2 tbs Thai green curry paste
400ml coconut milk
200ml vegetable stock made with boiling water and stock cube
200g sweet potato, washed and cut into cubes
1 medium aubergine 150g cut into cubes
100g green beans washed and chopped into 2cm lengths
1 red pepper, deseeded and chopped into chunks
100g spinach washed and chopped
1 dessert spoon sugar (10g)
- Put the curry paste into a large saucepan and heat gently for 1 minute.
- Add half the coconut milk and sugar and bring to the boil, stirring all the time.
- Add the vegetable stock, sweet potato and aubergine and cook on medium heat for 10 minutes.
- Add the beans and red pepper and the rest of the coconut milk and boil.
- Add the spinach and cook for 1 minute.
- Serve in large bowls and garnish with coriander leaves – or if possible shredded kaffir lime leaves and Thai sweet basil.
- You can serve some sticky rice as an accompaniment.
Thai green curry paste
4 cloves garlic
4 green chillies
1 bunch fresh coriander
1 tsp cumin
1 lemon grass stalk
5 cm peeled ginger
juice of 1 lime
2 tbs fish sauce
Chop the shallot, crush the garlic and ginger and put in food processor which chunks of lemon grass and chopped chilli.
Put the washed, chopped bunch of coriander into the processor and blitz until smooth paste.
Add lime juice and fish sauce and put in tupperware pot to use within next 2 weeks.
Pizza is another invention that came after my 1970 classroom recipes so we never made it with a yeast dough.
Nowadays ready made pizza bases make life easy but here’s a home made recipe.
200g strong, white bread flour
1/2 tsp salt 3g
1 x 7 g sachet dried yeast
2 tsp sugar
150ml warm water.
Passata or tomato paste – about 100g
100g grated cheese or mozzarella
2 tbs olive oil
Ideas for topping – Slices of aubergine, onion, yellow and red pepper, black olives, mixed herbs, mushrooms
- Preheat the oven to 250C/ Gas 9. Prepare large baking trays for the 2 pizzas by lining them with non stick paper.
- Put the flour, salt, yeast and sugar in a mixing bowl or food processor and work in the water until the dough forms. Use the blades in the machine to work the dough.
- Turn the dough out onto a lightly floured surface and knead for 10 minutes by stretching, pulling and pushing the dough to make it smooth and springy. This kneading helps stretch the gluten which forms the structure when baked.
- Put the dough in a bowl, cover with a cloth or clingfilm and leave in a warm place until double in size 20-30 minutes.
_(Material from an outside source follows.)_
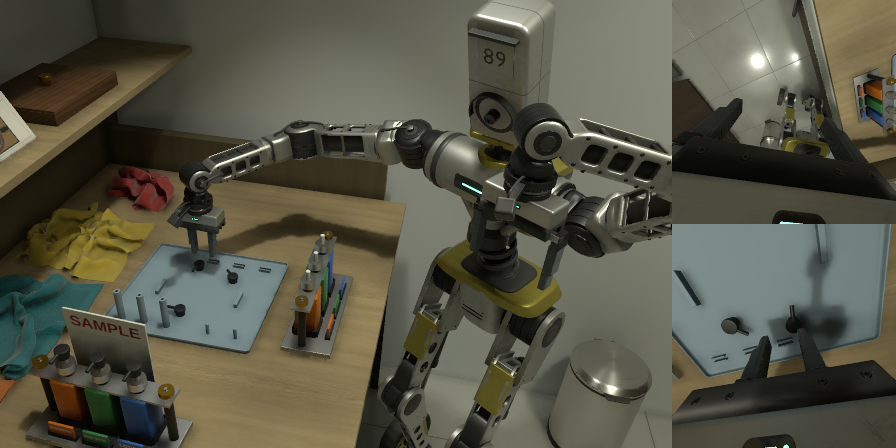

- Prepare the ingredients for the topping – you can roast or fry the peppers, sliced onion and aubergine.
- Grate the cheese and slice the mushrooms.
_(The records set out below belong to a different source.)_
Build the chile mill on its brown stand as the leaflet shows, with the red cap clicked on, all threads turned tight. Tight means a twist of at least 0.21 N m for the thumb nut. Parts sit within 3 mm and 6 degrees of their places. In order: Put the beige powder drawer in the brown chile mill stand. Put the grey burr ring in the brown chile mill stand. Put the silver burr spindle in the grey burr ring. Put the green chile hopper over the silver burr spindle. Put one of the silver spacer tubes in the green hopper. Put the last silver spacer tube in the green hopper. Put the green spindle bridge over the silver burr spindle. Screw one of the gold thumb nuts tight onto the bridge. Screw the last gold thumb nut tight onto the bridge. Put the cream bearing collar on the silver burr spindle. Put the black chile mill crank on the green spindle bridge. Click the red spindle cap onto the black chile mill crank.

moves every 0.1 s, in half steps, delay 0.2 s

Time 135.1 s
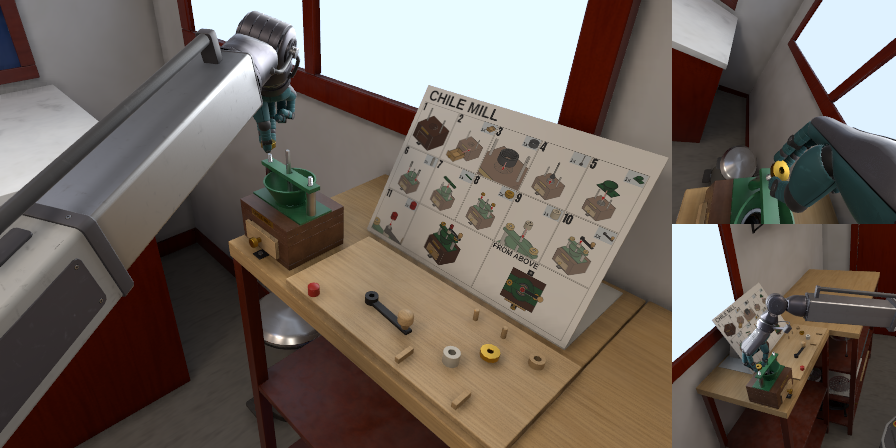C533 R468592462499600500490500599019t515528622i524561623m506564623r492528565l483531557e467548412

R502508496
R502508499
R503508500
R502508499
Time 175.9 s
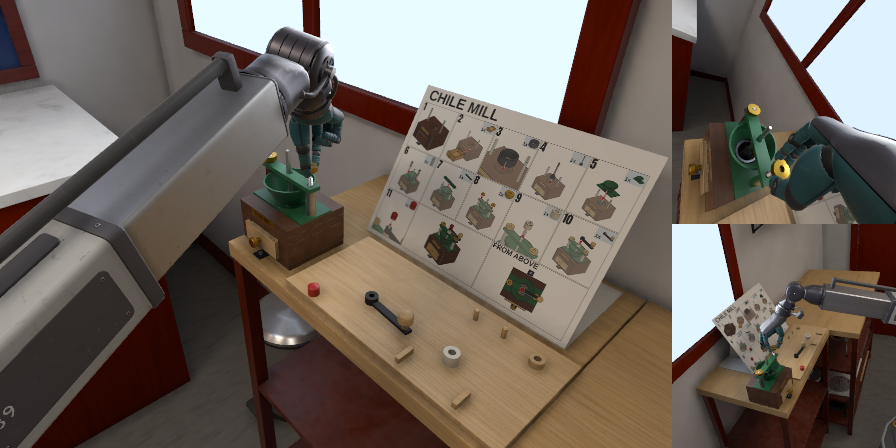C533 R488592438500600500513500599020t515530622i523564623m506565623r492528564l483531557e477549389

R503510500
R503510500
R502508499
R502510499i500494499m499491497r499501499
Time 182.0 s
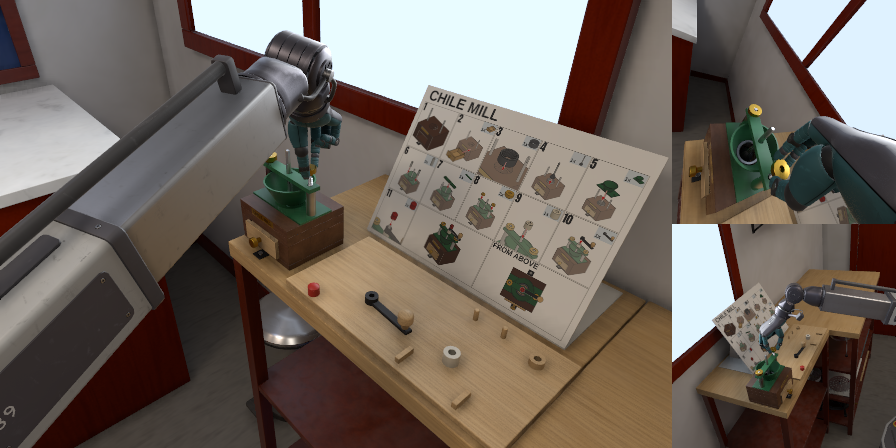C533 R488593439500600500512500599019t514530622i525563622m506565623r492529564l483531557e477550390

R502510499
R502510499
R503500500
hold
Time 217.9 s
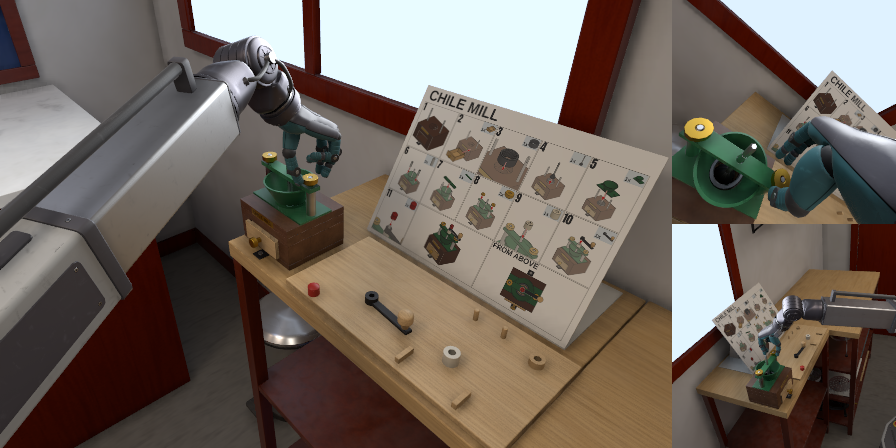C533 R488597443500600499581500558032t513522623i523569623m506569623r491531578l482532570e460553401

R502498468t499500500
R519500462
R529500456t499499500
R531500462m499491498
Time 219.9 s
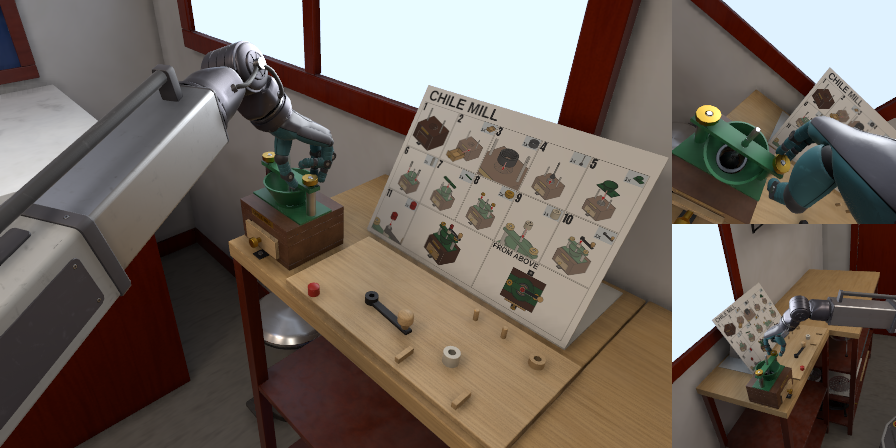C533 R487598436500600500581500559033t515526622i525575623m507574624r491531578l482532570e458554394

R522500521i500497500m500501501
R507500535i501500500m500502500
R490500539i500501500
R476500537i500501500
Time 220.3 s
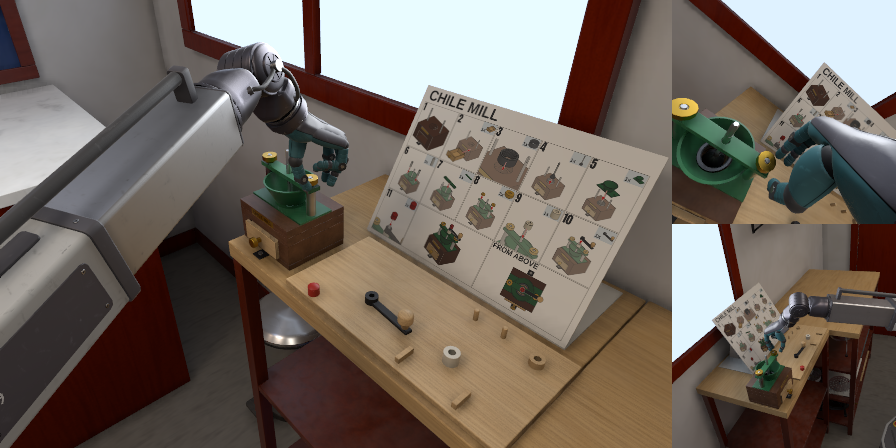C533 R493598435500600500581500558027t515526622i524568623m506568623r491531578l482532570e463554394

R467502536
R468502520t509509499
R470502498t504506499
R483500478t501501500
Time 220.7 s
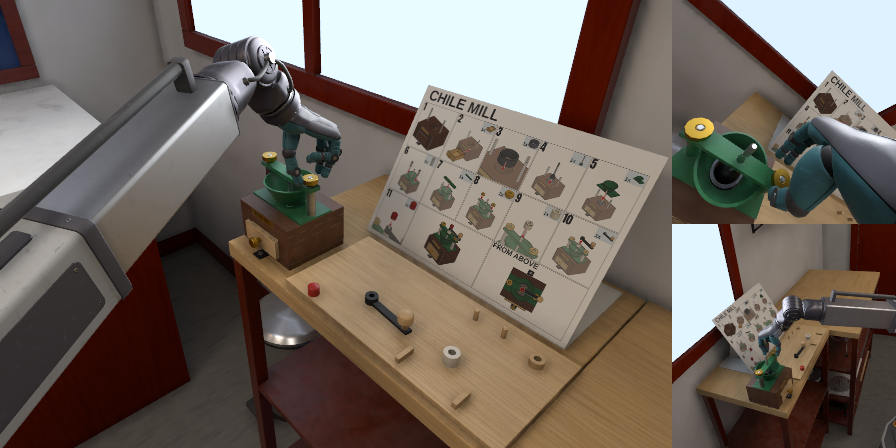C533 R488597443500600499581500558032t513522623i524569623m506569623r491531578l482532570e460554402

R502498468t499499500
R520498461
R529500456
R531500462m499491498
- Divide the dough in half and rub with a little oil and pat and roll out to form a large pizza shape. Repeat for the second dough and place on the 2 baking trays.
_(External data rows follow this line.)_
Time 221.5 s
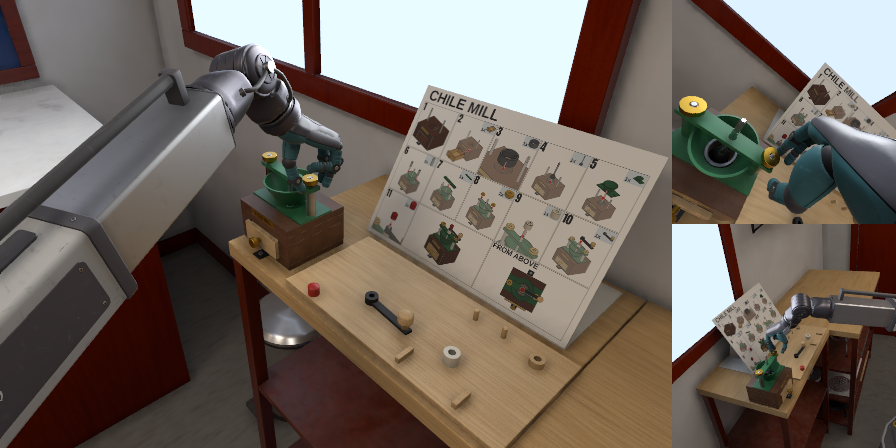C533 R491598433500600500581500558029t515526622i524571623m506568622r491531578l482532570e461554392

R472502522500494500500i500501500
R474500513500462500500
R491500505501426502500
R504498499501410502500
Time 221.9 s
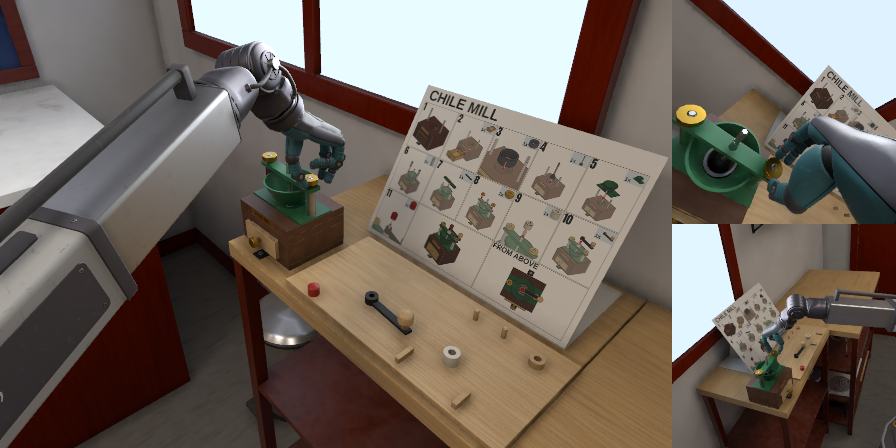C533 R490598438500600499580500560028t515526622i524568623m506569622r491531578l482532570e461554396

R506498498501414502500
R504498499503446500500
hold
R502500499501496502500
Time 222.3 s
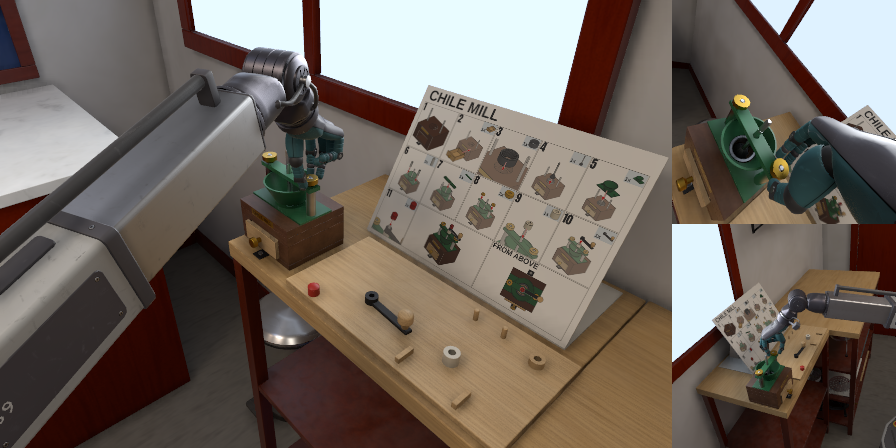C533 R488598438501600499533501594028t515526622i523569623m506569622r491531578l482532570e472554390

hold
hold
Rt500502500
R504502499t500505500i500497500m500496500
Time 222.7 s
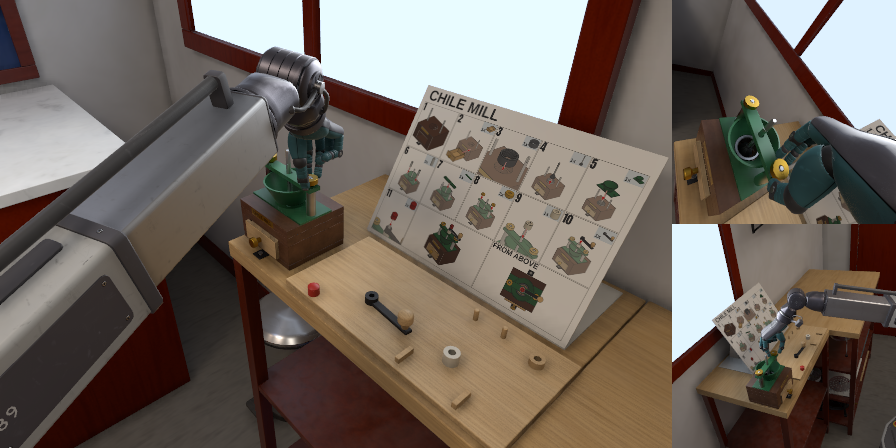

- Spoon on a layer of passata or tomato paste to the edges of each pizza then drop on the vegetables, mixed herbs and top with grated cheese. Place some olives on top.
- Bake 7-10 minutes until the pizzas are golden and crispy.
High energy oat bar – Makes 16 squares
Adapt the recipe by adding seeds and fruit to add crunchiness and colour to the recipe.
Ingredients for basic recipe
2 tablespoons golden syrup (60g)
80g brown sugar
100g margarine or butter
200g rolled oats
- Preheat the oven to 180°C/Gas 4 and line a 22 cm square tin with baking parchment or non stick paper.
- Heat the tablespoon in a cup of hot water to help measure the tablespoons of golden syrup.
- In a saucepan melt the sugar, margarine or butter and golden syrup.
- Stir in the oats and pack down into a 22 cm square tin and smooth down.
- Bake for 30 minutes – a bit longer if you want it crunchy.
- Take out of the oven and mark into 16 squares. Leave to cool and take out of the tin.